Il Partito Comunista di Spagna (ricostituito) interviene in merito al comunicato dalla RAF del 10 aprile 1992

(versione tedesca)

In una dichiarazione del 10 aprile scorso, l'organizzazione tedesca "Frazione Armata Rossa" (RAF) annunciava la sospensione della sua attività armata nei seguenti termini:

"Sospendiamo gli attacchi contro i principali rappresentanti dell'economia e dello stato a favore del processo che oggi è necessario".

In questo modo questa organizzazione rispondeva alla proposta, lanciata lo scorso gennaio dal Ministero di Giustizia, di liberare i prigionieri politici gravemente malati e quelli detenuti da più lungo tempo (alla condizione - non espressa in forma pubblica ed esplicita - che rinuncino apertamente all'uso della violenza e pongano fine alla lotta armata), ed esigeva l'immediata scarcerazione dei summenzionati prigionieri e il raggruppamento degli altri fino alla loro liberazione.

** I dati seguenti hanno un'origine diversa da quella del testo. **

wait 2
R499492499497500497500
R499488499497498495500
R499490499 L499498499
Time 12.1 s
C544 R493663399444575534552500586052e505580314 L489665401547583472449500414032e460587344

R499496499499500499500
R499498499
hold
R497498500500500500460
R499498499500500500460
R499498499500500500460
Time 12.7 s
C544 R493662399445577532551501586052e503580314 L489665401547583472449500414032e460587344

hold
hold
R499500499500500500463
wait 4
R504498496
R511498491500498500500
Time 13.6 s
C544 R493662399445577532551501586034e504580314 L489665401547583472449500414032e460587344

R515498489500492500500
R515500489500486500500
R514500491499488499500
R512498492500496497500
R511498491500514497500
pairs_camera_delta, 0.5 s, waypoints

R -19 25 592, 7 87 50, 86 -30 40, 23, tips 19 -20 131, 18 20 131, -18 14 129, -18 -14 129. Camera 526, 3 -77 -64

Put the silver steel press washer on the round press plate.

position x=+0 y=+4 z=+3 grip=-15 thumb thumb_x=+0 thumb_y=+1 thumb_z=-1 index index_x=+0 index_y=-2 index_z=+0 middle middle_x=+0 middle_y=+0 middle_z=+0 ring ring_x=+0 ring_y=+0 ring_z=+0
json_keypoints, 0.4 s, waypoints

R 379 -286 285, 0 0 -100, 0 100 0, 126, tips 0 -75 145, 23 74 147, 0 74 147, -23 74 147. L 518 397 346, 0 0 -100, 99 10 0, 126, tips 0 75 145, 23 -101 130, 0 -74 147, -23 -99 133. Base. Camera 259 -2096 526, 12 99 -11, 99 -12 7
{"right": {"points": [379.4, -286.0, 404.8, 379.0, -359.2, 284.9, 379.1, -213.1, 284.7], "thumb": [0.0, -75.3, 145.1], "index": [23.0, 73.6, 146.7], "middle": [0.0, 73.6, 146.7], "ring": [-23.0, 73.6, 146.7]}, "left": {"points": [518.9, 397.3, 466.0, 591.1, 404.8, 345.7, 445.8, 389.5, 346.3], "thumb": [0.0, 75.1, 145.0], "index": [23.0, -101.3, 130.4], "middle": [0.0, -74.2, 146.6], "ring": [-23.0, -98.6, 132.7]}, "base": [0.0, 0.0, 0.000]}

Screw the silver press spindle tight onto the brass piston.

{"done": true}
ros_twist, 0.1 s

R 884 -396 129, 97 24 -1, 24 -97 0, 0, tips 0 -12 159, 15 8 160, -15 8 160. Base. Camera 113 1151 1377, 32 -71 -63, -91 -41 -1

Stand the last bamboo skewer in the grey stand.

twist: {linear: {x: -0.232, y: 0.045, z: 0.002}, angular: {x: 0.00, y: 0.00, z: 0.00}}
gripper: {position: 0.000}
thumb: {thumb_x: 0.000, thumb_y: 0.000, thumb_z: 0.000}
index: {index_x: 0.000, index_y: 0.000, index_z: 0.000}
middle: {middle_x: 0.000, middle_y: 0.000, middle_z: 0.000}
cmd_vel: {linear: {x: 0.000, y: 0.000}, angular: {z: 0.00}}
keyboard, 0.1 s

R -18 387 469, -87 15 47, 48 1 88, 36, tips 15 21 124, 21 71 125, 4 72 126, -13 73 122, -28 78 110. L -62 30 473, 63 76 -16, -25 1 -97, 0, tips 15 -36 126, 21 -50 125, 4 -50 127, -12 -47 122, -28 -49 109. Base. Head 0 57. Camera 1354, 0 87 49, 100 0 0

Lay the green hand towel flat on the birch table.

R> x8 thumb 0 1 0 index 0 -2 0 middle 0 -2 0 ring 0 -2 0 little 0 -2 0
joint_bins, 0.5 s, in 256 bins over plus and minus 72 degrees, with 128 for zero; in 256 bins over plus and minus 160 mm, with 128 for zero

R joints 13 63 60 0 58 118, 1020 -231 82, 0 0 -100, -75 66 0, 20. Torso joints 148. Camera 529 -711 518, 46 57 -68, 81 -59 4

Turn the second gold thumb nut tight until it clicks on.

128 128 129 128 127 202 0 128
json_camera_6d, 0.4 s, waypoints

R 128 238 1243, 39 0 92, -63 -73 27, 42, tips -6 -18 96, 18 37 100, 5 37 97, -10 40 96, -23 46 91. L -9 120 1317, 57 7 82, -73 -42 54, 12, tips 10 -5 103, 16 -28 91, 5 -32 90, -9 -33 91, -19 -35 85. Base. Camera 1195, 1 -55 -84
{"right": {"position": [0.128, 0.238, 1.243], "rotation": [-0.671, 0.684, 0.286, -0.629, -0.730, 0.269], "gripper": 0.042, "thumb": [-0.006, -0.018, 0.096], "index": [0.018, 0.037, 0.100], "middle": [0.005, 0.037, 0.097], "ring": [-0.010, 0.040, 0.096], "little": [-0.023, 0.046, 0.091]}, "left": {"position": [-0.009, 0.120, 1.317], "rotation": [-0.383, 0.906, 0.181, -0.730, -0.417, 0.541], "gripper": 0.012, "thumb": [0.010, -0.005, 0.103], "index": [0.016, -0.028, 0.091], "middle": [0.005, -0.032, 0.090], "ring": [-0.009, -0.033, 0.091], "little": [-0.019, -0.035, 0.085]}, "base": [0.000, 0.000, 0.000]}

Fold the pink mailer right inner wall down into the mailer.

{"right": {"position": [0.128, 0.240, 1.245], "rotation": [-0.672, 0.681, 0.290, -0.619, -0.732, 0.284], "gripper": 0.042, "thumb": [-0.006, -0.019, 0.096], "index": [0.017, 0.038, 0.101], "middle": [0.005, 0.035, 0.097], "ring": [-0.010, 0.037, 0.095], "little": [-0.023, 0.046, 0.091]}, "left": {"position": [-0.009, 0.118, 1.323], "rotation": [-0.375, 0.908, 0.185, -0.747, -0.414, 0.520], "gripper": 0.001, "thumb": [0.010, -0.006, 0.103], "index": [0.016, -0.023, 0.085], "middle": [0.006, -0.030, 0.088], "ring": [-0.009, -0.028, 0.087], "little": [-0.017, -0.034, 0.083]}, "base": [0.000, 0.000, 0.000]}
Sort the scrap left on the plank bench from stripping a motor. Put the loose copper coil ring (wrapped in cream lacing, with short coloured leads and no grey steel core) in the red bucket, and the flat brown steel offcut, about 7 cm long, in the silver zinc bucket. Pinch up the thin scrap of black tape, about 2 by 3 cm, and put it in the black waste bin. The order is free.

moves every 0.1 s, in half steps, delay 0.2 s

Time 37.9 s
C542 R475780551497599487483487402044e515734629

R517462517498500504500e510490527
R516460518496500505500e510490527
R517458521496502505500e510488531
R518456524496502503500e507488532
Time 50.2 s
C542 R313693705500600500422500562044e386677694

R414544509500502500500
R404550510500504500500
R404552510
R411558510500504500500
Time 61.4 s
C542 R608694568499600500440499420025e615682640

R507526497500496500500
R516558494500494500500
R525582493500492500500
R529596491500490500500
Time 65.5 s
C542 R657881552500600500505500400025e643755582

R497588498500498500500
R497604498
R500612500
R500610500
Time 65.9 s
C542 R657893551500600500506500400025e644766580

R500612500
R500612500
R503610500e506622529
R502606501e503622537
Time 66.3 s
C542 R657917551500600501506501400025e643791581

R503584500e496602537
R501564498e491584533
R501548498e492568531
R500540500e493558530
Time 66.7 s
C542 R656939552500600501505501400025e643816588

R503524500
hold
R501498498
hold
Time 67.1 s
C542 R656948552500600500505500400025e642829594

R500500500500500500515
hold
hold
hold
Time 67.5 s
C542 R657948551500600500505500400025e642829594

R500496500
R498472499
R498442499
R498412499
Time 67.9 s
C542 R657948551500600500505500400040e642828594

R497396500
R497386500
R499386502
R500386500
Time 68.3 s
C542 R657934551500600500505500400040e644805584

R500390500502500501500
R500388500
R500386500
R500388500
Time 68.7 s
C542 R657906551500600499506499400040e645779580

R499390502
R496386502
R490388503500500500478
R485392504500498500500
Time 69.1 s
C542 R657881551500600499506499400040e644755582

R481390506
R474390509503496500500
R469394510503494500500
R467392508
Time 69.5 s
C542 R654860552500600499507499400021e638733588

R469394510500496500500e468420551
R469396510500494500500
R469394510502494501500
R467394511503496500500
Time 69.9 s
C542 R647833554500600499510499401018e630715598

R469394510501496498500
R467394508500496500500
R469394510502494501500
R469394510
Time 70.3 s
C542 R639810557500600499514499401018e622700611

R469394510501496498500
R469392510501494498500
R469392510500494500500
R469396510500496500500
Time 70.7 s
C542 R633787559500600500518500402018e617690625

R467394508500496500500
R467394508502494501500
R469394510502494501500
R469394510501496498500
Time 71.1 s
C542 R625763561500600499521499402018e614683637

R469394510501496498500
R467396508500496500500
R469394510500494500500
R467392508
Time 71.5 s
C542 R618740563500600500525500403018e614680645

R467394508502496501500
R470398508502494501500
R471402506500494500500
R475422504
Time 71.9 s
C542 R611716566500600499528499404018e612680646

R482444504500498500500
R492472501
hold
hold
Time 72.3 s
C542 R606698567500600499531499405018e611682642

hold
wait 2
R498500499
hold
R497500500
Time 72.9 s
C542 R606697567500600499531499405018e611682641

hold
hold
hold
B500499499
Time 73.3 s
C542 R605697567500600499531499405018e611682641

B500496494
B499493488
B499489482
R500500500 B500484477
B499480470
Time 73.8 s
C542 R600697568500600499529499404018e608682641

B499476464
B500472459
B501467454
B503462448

Nel suo comunicato la RAF si chiede "se lo Stato aprirà uno spazio per una soluzione politica" al problema della violenza e dei molti conflitti sociali presenti in Germania. E ancora: "da parte nostra abbiamo fatto oggi un passo ritirandoci dall'escalation dello scontro per aprire questo spazio politico. Ora dipende da come si comporterà lo stato".

La dichiarazione si conclude con la minaccia di riprendere le azioni armate se lo Stato prosegue con la medesima politica repressiva:

"Se quelli che hanno potere su questo processo distruggeranno tutto con la repressione e lo sterminio, se continuano la guerra contro gli oppressi, considereremo terminata la fase di blocco dell'escalation e non ci limiteremo ad osservare passivamente. Se non lasciano vivere noi e tutti quelli che lottano per una società più umana, allora devono sapere, di conseguenza, che nemmeno le loro èlite potranno vivere. Benché non sia nel nostro interesse, alla guerra si può solo rispondere con la guerra".

Questa nuova posizione della RAF si basa sul fatto che la sua linea d'azione, il cosiddetto Fronte della Guerriglia dell'Europa Occidentale, è fallita.

"Dovevamo confrontarci con il fatto che - affermano - l'idea di creare una apertura per la liberazione, nella lotta comune internazionale, non si è realizzata".

Questa riflessione autocritica si estende agli altri aspetti che più hanno caratterizzato la loro attività politico-militare:

"il modo in cui avevamo agito politicamente prima del 1989 - anno in cui secondo le loro affermazioni, incominciò il processo che ha portato a questa nuova presa di posizione - invece di rafforzarci ci indebolivamo [...]. Abbiamo valutato come errore fondamentale l'esserci avvicinati troppo poco a coloro che si erano ribellati, e per niente a coloro che non erano insorti[...]. Abbiamo visto chiaramente che le cose così non possono andare [...]. Avevamo ridotto la nostra politica quasi esclusivamente ad attacchi contro le strategie imperialiste, ed è mancata la ricerca di obiettivi immediati in positivo e di conseguenza di come si possa cominciare a costruire da subito un'alternativa sociale [...]. Dalle nostre esperienze e dalla discussione su queste questioni con i compagni e le compagne, siamo arrivati al punto fermo che la guerriglia non può essere il centro di questo processo di costruzione".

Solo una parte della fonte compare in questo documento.